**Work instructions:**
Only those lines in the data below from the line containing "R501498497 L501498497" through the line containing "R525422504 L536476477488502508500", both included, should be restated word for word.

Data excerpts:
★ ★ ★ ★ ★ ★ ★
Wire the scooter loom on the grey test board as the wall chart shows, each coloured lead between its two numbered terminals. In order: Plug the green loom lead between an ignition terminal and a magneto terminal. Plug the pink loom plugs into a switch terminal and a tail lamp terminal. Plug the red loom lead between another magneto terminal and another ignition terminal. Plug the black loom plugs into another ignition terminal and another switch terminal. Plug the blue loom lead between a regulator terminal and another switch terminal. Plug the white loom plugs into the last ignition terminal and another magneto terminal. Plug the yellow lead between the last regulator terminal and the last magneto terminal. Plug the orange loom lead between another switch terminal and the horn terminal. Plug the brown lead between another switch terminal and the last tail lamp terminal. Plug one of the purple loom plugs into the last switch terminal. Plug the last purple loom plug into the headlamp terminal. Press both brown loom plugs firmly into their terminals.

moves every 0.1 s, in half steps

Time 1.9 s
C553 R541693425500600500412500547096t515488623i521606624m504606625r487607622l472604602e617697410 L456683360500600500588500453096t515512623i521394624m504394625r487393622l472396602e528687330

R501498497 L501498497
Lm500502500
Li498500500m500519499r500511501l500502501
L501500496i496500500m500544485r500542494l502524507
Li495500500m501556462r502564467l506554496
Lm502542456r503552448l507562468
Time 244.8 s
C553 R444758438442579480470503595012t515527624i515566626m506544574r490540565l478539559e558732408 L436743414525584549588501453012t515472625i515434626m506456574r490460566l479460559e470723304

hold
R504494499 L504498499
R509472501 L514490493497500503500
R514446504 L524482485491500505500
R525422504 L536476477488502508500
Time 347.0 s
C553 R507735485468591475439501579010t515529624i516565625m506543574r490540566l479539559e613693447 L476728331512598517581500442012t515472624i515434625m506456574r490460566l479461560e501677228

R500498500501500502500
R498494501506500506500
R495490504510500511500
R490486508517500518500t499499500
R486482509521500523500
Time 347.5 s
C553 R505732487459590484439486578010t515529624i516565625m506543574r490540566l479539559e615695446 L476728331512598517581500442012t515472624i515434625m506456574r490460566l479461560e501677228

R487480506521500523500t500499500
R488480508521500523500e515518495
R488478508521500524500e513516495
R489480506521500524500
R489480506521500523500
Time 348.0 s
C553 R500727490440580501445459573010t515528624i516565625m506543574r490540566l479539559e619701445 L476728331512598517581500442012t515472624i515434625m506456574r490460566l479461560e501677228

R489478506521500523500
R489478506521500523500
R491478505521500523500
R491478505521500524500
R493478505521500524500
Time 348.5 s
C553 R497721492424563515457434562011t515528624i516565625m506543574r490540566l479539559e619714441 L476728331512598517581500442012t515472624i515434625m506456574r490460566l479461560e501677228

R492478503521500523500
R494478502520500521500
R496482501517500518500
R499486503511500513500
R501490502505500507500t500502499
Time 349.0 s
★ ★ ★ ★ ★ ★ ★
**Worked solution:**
R501498497 L501498497
Lm500502500
Li498500500m500519499r500511501l500502501
L501500496i496500500m500544485r500542494l502524507
Li495500500m501556462r502564467l506554496
Lm502542456r503552448l507562468
Time 244.8 s
C553 R444758438442579480470503595012t515527624i515566626m506544574r490540565l478539559e558732408 L436743414525584549588501453012t515472625i515434626m506456574r490460566l479460559e470723304

hold
R504494499 L504498499
R509472501 L514490493497500503500
R514446504 L524482485491500505500
R525422504 L536476477488502508500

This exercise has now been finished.